Tampoco tiene sentido preguntar cuánto dura. Ya dijimos que al otro lado de la muerte quedan abolidas nuestras categorías temporales.
Y, desde luego, a la luz de lo anterior no deberíamos ver el purgatorio como un castigo por el pasado pecador del hombre —una especie de «infierno temporal»—, sino más bien como la última gracia concedida por Dios al hombre para que se purifique con vistas a su futuro junto a El. Por eso dice la liturgia que quienes están allá «duermen ya el sueño de la paz». Sin duda llevaba razón Santa Catalina de Genova: «No hay felicidad comparable a la de quienes están en el purgatorio, a no ser la de los santos del cielo»
[10]
.
Por eso convendría también purificar las motivaciones de la oración por los difuntos.
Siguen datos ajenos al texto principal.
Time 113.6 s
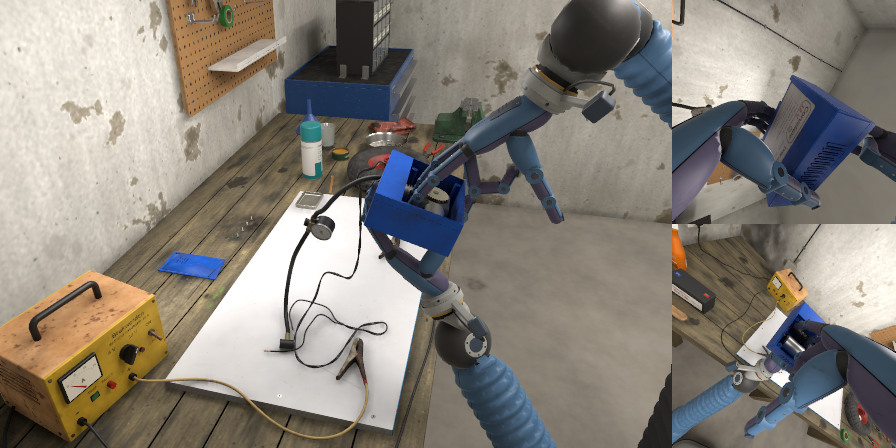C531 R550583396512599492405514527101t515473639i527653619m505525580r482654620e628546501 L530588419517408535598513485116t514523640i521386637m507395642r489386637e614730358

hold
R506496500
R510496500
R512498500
Tiene, sin duda, pleno sentido, pero no debemos entenderla tanto en clave de reparación como en clave de fraternidad eclesial. Expresa que ninguno nos presentamos ante Dios como individuos aislados, sino como hermanos y hermanas en Cristo.
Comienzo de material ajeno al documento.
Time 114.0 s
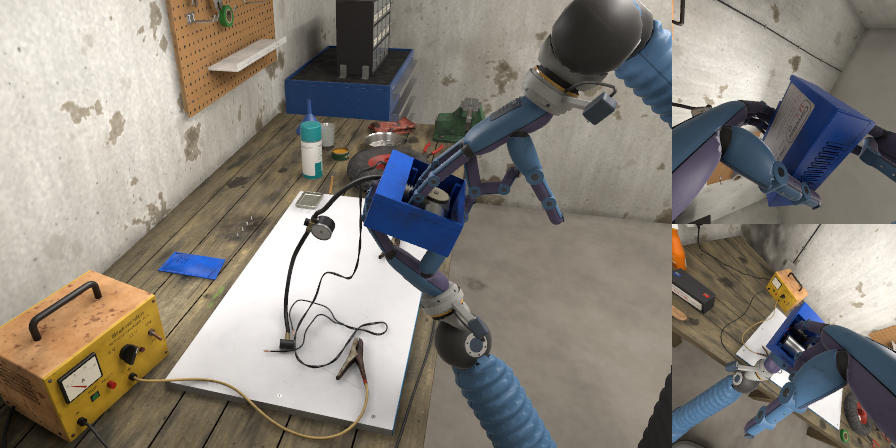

Llega ahora el momento de hablar del infierno; una verdad de fe «incómoda» que desde la Ilustración ha sido frecuentemente repudiada. Por ejemplo, en los «Pensamientos Filosóficos » —una obra que Diderot escribió en su juventud, cuando todavía era deísta— podemos leer lo que sigue:
«¡Qué voces! ¡qué gritos! ¡qué gemidos! ¿Quién ha encerrado en esos calabozos a todos esos cadáveres plañideros? ¿Qué crimen cometieron todos esos desgraciados? Unos se golpean el pecho con guijarros, otros se rasgan el cuerpo con uñas de hierro; todos tienen la mirada cargada de lamentos, dolor y muerte. ¿Quién condena a estos tormentos? El Dios a quien han ofendido… ¿Qué Dios es? Un Dios lleno de bondad… Pero, ¿puede un Dios lleno de bondad sentir agrado al verse bañado de lágrimas? ¿No insultan estos temores su clemencia?»
[11]
.
Como vemos, para Diderot admitir el infierno es tanto como admitir la imagen de un Dios sádico que inventa tormentos refinados para hacer sufrir a sus enemigos derrotados. Veremos que no es así en absoluto:
Ante todo debemos erradicar todas esas descripciones fantásticas y terribles de los calabozos y las uñas de hierro porque, ni que decir tiene, carecen del más mínimo fundamento. Es verdad que el Nuevo Testamento habla del infierno con la imagen del fuego, pero tomarla al pie de la letra es tan absurdo como tomar al píe de la letra la imagen del banquete nupcial que suele emplear para referirse al Reino de Dios.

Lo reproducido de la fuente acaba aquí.